Recuperar ‘el mundo de la vida’
Ningún filósofo puede sustraerse a la preocupación por el destino de la humanidad. Tampoco pudo hacerlo Husserl, a pesar de haber vivido entre abstracciones lógicas y matemáticas: en 1935, al pronunciar en Viena y Praga unas conferencias que se convirtieron en su testamento intelectual, afirmó que la crisis de nuestro tiempo tiene su origen en el carácter unilateral de la ciencia de Occidente que fue marcado por Galileo y Descartes, quienes redujeron el mundo a la condición de un objeto de exploración matemática y manipulación técnica, dejando fuera del horizonte del saber el “mundo de la vida” (die Lebenswelt).

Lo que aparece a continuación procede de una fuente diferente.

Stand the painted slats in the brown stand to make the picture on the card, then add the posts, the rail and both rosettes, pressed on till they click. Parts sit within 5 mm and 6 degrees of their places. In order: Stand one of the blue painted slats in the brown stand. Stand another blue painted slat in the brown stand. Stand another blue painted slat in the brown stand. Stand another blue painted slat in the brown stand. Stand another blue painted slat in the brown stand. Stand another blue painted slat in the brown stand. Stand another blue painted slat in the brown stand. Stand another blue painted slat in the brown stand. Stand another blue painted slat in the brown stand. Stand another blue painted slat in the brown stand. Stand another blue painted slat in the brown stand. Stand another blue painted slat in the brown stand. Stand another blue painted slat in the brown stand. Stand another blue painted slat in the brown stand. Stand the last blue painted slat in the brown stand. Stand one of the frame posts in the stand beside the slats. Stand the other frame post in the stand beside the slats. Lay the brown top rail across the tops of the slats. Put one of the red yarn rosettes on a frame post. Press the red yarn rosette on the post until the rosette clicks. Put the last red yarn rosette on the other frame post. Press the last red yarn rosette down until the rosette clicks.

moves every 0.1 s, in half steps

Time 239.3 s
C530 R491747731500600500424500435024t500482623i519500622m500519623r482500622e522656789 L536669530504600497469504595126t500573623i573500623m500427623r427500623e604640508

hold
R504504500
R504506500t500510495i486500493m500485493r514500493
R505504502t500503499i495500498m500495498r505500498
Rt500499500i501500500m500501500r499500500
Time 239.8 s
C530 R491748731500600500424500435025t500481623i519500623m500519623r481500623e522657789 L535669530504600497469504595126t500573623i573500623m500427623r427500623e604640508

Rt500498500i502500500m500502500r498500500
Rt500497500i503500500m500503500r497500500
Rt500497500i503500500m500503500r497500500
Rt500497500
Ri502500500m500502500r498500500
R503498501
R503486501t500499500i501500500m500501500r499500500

La eufórica razón occidental no escuchó a Husserl ni a otras voces de advertencia. Precipitándose por la ruta de las disciplinas especializadas, no solo que ha llegado a saber cada vez más sobre objetos cada vez más limitados, sino que nos ha llevado a una alarmante devastación de la naturaleza por obra del más esplendoroso despliegue de una razón instrumental asociada a un capitalismo desbocado. Simultáneamente, ha provocado en nosotros la más pavorosa indiferencia ante el conocimiento de nosotros mismos.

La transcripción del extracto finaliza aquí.